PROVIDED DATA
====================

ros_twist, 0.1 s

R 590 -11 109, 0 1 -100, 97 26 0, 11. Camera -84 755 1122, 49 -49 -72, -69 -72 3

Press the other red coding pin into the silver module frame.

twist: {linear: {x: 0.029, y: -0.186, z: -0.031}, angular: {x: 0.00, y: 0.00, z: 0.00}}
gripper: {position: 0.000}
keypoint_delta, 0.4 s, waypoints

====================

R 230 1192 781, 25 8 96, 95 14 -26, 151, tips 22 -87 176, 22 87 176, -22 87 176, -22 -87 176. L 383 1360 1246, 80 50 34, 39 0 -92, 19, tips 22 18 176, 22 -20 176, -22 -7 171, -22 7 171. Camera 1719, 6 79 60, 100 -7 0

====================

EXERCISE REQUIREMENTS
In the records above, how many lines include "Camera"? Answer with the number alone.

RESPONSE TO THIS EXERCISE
2